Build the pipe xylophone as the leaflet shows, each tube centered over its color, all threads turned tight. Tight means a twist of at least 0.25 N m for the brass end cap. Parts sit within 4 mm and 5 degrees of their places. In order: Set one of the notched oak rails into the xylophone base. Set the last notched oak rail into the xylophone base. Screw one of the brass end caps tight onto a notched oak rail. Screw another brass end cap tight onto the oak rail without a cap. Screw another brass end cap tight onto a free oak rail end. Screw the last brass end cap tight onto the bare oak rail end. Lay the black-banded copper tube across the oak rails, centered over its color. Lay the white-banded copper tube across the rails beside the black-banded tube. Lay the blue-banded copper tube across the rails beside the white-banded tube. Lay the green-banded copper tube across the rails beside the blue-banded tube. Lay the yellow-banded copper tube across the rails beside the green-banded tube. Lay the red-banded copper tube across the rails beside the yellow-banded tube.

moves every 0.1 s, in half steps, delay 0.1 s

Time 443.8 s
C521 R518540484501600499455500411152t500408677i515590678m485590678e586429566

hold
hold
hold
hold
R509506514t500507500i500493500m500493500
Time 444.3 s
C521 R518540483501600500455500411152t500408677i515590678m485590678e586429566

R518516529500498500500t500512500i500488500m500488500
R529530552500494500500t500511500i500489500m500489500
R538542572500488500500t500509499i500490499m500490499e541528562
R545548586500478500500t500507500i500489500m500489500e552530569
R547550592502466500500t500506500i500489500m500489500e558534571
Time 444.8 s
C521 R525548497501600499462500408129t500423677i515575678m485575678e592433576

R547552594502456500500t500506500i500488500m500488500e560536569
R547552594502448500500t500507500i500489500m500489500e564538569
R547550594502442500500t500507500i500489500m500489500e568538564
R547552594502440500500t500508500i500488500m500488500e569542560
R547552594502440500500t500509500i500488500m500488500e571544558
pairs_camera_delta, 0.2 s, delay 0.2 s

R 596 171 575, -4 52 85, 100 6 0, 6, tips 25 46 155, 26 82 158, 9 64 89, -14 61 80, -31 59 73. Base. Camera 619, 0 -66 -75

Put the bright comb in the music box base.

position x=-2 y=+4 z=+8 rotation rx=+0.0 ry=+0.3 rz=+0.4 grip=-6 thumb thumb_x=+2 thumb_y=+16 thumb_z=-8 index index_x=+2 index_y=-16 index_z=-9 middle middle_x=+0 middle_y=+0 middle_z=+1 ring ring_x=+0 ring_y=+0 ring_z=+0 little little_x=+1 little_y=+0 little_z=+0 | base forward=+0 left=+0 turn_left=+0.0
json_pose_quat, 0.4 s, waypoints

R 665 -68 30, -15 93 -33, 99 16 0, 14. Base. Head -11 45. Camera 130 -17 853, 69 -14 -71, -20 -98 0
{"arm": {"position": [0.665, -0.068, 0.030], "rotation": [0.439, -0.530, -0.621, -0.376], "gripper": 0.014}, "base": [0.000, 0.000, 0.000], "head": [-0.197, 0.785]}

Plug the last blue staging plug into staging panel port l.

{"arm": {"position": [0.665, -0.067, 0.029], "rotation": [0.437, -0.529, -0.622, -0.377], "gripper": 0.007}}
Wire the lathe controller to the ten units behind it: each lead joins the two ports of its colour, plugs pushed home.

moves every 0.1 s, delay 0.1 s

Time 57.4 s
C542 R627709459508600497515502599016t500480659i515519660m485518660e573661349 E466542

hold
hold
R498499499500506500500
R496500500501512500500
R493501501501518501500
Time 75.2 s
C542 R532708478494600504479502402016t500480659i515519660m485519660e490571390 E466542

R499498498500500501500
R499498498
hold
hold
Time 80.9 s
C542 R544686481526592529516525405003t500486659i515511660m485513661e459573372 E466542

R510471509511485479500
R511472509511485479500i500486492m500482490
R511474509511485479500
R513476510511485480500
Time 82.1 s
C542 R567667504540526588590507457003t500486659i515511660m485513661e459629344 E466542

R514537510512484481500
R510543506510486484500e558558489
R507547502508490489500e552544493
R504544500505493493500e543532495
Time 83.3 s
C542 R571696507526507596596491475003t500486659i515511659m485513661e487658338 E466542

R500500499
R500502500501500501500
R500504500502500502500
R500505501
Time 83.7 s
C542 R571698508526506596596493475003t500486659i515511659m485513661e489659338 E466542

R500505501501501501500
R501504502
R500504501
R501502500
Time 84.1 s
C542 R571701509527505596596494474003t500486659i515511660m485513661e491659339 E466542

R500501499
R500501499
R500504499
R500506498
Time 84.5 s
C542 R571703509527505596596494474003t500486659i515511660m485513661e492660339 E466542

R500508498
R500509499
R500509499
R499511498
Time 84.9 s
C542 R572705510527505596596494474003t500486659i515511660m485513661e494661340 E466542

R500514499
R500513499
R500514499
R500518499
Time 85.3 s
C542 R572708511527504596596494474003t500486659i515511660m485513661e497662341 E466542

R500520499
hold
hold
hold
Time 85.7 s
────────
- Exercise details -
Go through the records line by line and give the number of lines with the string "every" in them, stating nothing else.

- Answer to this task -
2